Expert models act as NPC and User with a Dynamic Chat Planning Module guiding direction and emotional tone.
Best-of-N (BoN) sampling to filter low-quality outputs.
LLM-as-a-judge agent periodically reviews and rewrites segments to correct drift.
Rewritten segments become the initial state for next synthesis round.

Figure 6: Synthetic data pipeline overview

Diversity Guarantees:

Scenario diversity: Dispersion sampling to neutralize style bias from overrepresented tropes.
Prompt diversity: Enriching skeletal NPC Prompts with worldview positioning and plot development.
Style diversity: Pool of expert models finetuned on distinct stylistic corpora.
Structural diversity: Dynamic turn allocation enabling consecutive turns and varied rhythms.

Quality Guarantees:

Segment Checking and Refinement: Periodic scanning for surface errors, logic failures, and repetition.
User-side Planning Agent: Assesses conversation state and introduces new plot elements to maintain narrative progress.

3.2 Online Preference Learning

We utilize Online RLHF to train MiniMax-M2-her to perceive and adapt to contextualized preferences—implicit behavioral signals like regeneration patterns and engagement duration.

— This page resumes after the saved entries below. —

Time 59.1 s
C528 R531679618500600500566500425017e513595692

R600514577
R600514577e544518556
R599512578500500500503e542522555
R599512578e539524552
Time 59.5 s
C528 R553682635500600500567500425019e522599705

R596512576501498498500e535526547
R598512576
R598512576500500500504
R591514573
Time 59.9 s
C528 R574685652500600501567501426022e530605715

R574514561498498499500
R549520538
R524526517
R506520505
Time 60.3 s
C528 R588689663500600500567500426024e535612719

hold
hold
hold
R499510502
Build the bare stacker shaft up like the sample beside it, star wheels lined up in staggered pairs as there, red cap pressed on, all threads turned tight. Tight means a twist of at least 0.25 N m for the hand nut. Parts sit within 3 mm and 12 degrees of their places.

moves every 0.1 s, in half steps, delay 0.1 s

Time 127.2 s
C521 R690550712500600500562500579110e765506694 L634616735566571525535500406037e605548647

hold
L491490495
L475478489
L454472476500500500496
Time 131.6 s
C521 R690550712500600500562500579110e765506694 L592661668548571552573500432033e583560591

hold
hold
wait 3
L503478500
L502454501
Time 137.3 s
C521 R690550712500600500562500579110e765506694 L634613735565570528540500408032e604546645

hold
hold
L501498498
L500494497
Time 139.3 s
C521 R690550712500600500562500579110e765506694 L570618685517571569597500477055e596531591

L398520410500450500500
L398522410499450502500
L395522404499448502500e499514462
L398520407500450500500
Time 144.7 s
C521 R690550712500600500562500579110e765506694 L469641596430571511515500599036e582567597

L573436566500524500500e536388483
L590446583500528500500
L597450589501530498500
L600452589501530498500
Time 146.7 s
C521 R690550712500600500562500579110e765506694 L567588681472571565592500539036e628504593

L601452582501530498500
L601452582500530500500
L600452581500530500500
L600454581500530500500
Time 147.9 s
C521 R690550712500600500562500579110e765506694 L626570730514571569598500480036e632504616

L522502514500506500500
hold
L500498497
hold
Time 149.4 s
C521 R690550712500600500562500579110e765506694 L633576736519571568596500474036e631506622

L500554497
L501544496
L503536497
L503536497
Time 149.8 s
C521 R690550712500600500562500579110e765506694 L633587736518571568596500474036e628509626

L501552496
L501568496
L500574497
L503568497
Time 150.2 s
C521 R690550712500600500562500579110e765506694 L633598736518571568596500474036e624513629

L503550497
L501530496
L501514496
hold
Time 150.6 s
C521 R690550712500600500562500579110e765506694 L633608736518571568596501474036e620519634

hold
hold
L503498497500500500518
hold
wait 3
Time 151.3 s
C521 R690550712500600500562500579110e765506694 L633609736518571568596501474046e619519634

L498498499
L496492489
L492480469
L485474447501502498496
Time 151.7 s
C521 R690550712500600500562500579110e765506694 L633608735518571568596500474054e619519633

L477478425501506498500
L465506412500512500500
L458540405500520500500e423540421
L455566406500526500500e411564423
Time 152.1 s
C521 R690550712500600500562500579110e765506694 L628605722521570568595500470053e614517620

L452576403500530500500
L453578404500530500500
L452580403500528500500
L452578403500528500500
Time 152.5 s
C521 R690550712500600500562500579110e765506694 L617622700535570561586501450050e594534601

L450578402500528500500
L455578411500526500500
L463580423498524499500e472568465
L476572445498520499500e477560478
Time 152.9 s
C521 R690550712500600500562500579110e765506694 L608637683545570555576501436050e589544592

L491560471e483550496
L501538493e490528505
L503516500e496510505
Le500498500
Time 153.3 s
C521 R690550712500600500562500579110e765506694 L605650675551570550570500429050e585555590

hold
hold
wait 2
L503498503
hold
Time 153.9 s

The process: gather annotation signals → Signal Filtering and Causal Denoising → RLHF training with early stopping → redeploy and iterate.

Figure 7: Online preference learning process overview

Causal Denoising Protocol:

Stratified Bias Removal: Categorize annotators to neutralize systematic biases.
Causal Inference: Session Duration is a high-fidelity predictor of satisfaction; Turn Count is weaker.
Quality Floor Filter: Discard signals that fail baseline quality benchmarks.

Model Training: Primary risk is Entropy Degradation. We apply early stopping when diversity drops. RLHF tends to overfit rapidly—often by the second epoch.

4 What’s Next?

We call the next direction Worldplay—upgrading users from “entering a pre-set world” to “co-creating the world.”

This drives evolution from static prompt injection to Dynamic World State modeling: structuring entities, relationships, and causal chains at 100-turn and 1000-turn scales.

Another critical axis is Multi-character Coordination—ensemble dramas where multiple agents share world state, coordinate narrative, and maintain independent personas.

Ultimately: a world you can define, stories that grow with you, and companions that understand you without usurping your agency.

Worlds to Dream, Stories to Live. Let’s go together.